Dieses Urteil bewirkt noch nicht die Ausschließung; vielmehr kann gemäß § 22 Abs 3 Satz 2 WEG nach Ablauf von drei Monaten nach dem Eintritt der Rechtskraft des Urteils auf Antrag eines Miteigentümers die Versteigerung des Miteigentumsanteils und des allenfalls damit verbundenen Wohnungseigentums nach den Bestimmungen der EO über die Zwangsversteigerung durchgeführt werden. Der Ausgeschlossene bleibt also ungeachtet des rechtskräftigen, ja selbst des vollstreckbaren Urteils bis zum Zuschlag im Zwangsversteigerungsverfahren vollberechtigter Mit-(und Wohnungs)eigentümer (Würth in Rummel, ABGB**2 Rz 3 zu § 22 WEG).

Im hier vorliegenden Fall wird die Oppositionsklage auf Abschluss eines Kaufvertrags zwischen der Klägerin als bisheriger Wohnungseigentümerin mit ihrem Geschäftsführer als Käufer gestützt. Dieser Kaufvertrag wurde innerhalb der - ab Zustellung des Beschlusses des Obersten Gerichtshofes, mit dem die außerordentliche Revision zurückgewiesen wurde, am 14. 4. 1997 laufenden - dreimonatigen Frist des § 22 Abs 3 Satz 2 WEG abgeschlossen; die Rechtfertigung der Vormerkung des Eigentumsrechtes des Erwerbers wurde am 23. 12. 1997 im Grundbuch eingetragen.

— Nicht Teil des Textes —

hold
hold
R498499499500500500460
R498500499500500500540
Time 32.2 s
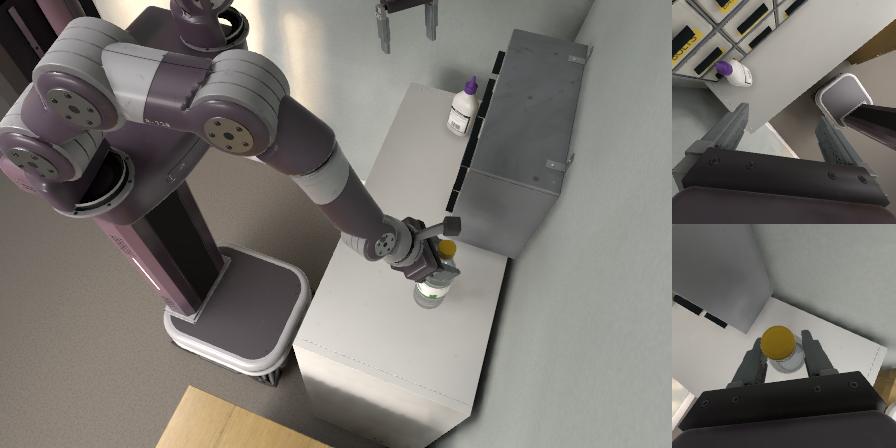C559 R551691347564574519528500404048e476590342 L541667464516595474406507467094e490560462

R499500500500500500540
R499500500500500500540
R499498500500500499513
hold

Die verpflichtete Partei begehrte, gestützt auf diesen Umstand, die Einstellung des Zwangsversteigerungsverfahrens; nachdem ihrem Antrag im Exekutionsverfahren nicht stattgegeben wurde, begehrt sie wegen des erfolgten Verkaufes ihres Miteigentumsanteils das Urteil, der Anspruch der beklagten Parteien auf Ausschluss der klagenden Partei aus der Wohnungseigentümergemeinschaft sei erloschen.

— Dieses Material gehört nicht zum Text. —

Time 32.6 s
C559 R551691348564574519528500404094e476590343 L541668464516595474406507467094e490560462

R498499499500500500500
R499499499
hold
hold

Diese Klage ist aus folgenden Überlegungen berechtigt:

Gemäß § 135 EO hat die Anmerkung der Einleitung des Versteigerungsverfahrens ua die Folge, dass die bewilligte Versteigerung gegen jeden späteren Erwerber der Liegenschaft durchgeführt werden kann. Bei Veräußerung der Liegenschaft geht die Zwangsversteigerung gegen den Erwerber weiter (Heller/Berger/Stix 1095; s auch 3 Ob 305/98v, veröff in JUS Extra Z 2802). Da § 234 ZPO im Exekutionsverfahren nicht gilt, kann die Zwangsversteigerung nicht gegen den früheren grundbücherlichen Eigentümer als Verpflichteten fortgeführt werden. Wird dem Parteiwechsel auf Schuldnerseite im Exekutionsverfahren - wie dies hier bisher der Fall ist - nicht Rechnung getragen, so hat der frühere Verpflichtete gegen den betreibenden Gläubiger die Einwendungen nach § 35 EO (Oppositionsklage), weil seine Schuld erloschen ist (Holzhammer, Österreichisches Zwangsvollstreckungsrecht4, 19).

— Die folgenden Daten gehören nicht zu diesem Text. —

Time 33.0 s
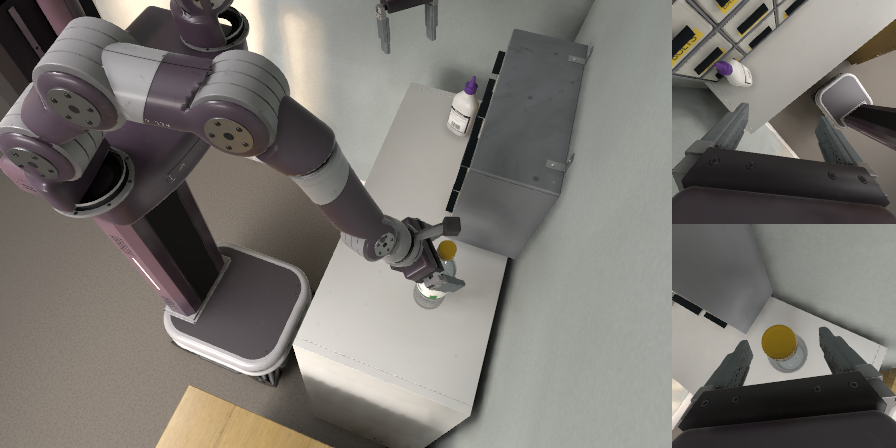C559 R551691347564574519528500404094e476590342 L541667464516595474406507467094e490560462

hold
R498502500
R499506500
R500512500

Aus diesem Grund ist der Oppositionsklage des früheren Miteigentümers, der nach wie vor als Verpflichteter im Zwangsversteigerungsverfahren in Anspruch genommen wird, stattzugeben. Ab der bücherlichen Einverleibung bzw hier Rechtfertigung der Vormerkung des Eigentumsrechts des Erwerbers wäre das Zwangsversteigerungsverfahren gemäß § 135 EO mit diesem fortzuführen gewesen.

Zur Klarstellung sei darauf hingewiesen, dass dieses Urteil nicht zur Einstellung des Zwangsversteigerungsverfahrens überhaupt führt, sondern dass es gegen den Erwerber fortzuführen ist. Auf die vom Berufungsgericht relevierten Rechtsfragen ist in diesem Verfahren nicht einzugehen, sondern erst über allfällige Einwände des nunmehrigen Wohnungseigentümers.

Die Kostenentscheidung gründet sich auf §§ 41, 50 ZPO.